Somalis living in Nairobi fear of ongoing backlash following the terrorist attack at Westgate Shopping Mall carried out by Al Shabaab, the Washington Post reported.
In an interview with the Post, Ubah Abubakar -- an American citizen of Somali origin living in Nairobi -- discussed an incident she had with authorities on Sunday.
After police fired shots outside of her home and entered without a warrant, her and her roommate were taken to a police station downtown where they stayed for two nights.
"We were shaking," said Abubakar, 41. "They broke apart every room. They confiscated our passports, our cellphones, our laptops. They even took my client list."
After Abubaker called and texted a friend who witnessed the attack at Westgate, Kenyan authorities decided to detain her.
Once her family contacted the U.S. Embassy to intervene, Abubaker and her roommate, a Somali Canadian, were released on Tuesday.
The investigation into Abubaker and her roommate reflects a troubling situation for Somalis living in Nairobi ever since Al Shabaab militants performed the deadliest attack in Kenya since the 1998 U.S. Embassy bombing.
"They are rounding up anybody just for the sake they are Somali, or who looks Somali," she said. "What makes me mad is that the time and resources they spend on arresting Somalis, they could spend on tracking the real culprits."
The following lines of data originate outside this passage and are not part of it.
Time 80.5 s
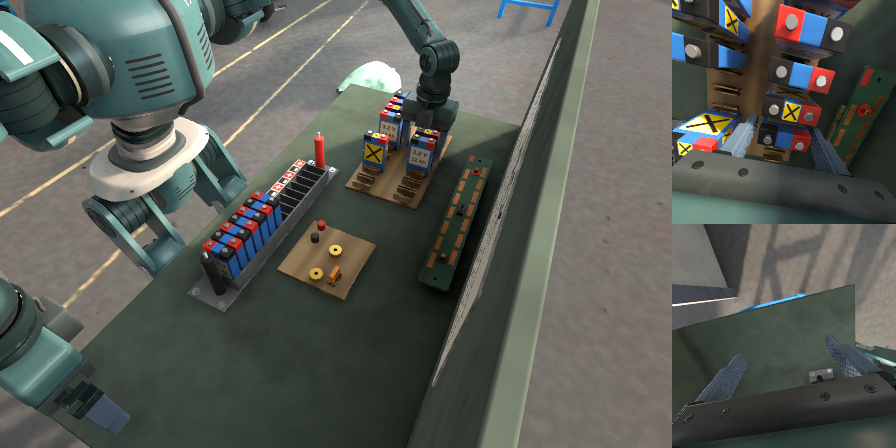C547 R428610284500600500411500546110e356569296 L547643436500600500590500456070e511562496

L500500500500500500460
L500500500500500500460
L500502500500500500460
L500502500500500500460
A spokeswoman for the Kenyan police force denied any ethnic profiling.
"There is no tribe that we are targeting, neither any community," said spokeswoman Zipporah Mboroki.
Abdul Haji, a Kenyan businessman of Somali descent, was hailed as a hero after he rescued an American woman and her three children during the Westgate attack. Although he intended to stay away from the spotlight, he decided to speak out to counter the anti-Somali attitude in Nairobi.
In addition to the unwarranted interrogations of Somali residents in Kenya, the official amount of deaths and injured victims changed throughout the attack as well as to the total number of attackers -- reflecting other organizational issues among security forces in the country.
At an interdenominational prayer service on Tuesday, Kenyan President Uhuru Kenyatta said he created a special committee to investigate lapses in the government's response to the attack after security forces were criticized for a lack of coordination at the beginning of the four-day siege.